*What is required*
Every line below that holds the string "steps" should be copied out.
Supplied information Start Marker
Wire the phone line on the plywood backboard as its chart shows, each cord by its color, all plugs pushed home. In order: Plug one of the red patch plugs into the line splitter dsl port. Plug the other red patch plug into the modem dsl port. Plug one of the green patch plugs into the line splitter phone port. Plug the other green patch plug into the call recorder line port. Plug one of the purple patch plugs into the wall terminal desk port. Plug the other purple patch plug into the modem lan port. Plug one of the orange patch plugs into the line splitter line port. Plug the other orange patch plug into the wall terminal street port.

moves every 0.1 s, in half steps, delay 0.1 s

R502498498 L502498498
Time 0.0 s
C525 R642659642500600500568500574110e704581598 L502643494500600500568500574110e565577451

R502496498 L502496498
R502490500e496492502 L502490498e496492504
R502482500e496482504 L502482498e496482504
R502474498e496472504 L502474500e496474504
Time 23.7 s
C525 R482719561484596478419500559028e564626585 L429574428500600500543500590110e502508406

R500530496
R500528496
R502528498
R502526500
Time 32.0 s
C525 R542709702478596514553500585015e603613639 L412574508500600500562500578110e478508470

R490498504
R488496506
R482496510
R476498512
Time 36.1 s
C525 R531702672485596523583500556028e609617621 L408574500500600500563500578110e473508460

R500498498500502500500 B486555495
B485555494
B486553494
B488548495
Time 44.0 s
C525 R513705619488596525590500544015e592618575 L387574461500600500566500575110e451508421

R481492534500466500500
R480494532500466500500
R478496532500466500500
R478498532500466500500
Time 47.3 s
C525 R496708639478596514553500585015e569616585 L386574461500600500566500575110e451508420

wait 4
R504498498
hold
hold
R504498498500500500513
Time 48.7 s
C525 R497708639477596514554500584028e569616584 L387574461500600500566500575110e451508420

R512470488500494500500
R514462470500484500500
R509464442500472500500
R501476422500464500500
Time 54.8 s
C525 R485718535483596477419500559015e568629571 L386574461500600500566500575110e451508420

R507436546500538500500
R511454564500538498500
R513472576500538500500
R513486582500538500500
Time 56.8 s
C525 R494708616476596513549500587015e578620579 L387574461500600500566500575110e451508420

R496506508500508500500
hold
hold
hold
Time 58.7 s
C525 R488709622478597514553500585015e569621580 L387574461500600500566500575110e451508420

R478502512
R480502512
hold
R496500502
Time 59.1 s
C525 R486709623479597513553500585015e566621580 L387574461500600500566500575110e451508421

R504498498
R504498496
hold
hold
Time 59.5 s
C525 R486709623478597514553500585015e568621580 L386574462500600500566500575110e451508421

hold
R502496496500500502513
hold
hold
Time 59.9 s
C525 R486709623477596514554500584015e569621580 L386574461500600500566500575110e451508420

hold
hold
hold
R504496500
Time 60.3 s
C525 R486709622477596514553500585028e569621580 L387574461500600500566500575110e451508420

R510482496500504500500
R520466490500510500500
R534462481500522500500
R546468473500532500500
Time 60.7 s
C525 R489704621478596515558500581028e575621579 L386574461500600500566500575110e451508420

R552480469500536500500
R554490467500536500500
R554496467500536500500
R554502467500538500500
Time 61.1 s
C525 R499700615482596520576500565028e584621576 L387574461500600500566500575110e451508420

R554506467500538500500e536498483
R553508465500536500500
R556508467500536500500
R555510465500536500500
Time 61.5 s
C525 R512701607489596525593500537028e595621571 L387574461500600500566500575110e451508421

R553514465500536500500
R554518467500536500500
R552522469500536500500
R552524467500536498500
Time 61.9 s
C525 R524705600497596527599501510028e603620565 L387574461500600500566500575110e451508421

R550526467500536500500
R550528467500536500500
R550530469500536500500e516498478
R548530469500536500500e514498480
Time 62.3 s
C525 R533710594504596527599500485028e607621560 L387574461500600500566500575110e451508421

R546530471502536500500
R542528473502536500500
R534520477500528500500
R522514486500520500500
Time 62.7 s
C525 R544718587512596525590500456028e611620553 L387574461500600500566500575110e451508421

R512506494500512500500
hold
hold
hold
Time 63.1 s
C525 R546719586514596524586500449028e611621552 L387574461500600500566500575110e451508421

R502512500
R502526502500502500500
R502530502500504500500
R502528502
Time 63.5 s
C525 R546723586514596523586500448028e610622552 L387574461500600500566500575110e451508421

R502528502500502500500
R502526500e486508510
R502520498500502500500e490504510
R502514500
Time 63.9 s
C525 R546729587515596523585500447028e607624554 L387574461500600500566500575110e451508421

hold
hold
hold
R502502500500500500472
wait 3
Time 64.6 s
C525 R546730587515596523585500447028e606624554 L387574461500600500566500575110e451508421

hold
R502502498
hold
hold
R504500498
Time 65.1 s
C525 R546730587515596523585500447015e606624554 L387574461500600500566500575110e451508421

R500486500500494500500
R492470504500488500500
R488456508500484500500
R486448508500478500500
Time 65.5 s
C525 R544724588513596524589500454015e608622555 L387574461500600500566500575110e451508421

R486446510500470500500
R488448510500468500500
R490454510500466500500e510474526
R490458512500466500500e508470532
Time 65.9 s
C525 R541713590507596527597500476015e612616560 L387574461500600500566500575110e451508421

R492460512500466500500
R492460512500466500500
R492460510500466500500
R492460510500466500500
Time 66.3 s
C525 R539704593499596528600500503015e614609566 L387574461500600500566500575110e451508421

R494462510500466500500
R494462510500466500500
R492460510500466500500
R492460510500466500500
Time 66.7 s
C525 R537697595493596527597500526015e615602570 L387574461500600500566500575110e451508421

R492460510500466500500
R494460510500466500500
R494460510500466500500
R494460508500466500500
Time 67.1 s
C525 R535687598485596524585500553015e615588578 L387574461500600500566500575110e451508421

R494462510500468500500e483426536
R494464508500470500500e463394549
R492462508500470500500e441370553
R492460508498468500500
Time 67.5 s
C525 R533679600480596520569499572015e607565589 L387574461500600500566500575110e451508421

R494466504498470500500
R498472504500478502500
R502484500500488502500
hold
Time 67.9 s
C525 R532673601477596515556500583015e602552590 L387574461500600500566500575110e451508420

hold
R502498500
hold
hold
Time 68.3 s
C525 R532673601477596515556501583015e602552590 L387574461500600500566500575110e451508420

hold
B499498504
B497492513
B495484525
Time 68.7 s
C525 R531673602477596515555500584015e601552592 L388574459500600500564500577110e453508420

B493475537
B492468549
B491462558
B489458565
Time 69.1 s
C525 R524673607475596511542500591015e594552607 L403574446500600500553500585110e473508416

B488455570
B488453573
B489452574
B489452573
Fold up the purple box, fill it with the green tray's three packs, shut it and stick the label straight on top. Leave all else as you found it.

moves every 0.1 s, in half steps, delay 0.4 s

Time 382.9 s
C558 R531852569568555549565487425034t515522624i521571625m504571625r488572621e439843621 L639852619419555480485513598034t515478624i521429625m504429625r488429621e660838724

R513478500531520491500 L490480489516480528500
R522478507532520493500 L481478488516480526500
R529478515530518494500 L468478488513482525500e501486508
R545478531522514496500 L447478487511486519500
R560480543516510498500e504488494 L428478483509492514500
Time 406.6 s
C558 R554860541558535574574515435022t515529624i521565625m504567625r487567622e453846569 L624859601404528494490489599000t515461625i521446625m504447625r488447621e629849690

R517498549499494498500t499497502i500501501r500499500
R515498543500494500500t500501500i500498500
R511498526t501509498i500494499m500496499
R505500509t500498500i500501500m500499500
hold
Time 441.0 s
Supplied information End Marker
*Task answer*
moves every 0.1 s, in half steps, delay 0.1 s
moves every 0.1 s, in half steps, delay 0.4 s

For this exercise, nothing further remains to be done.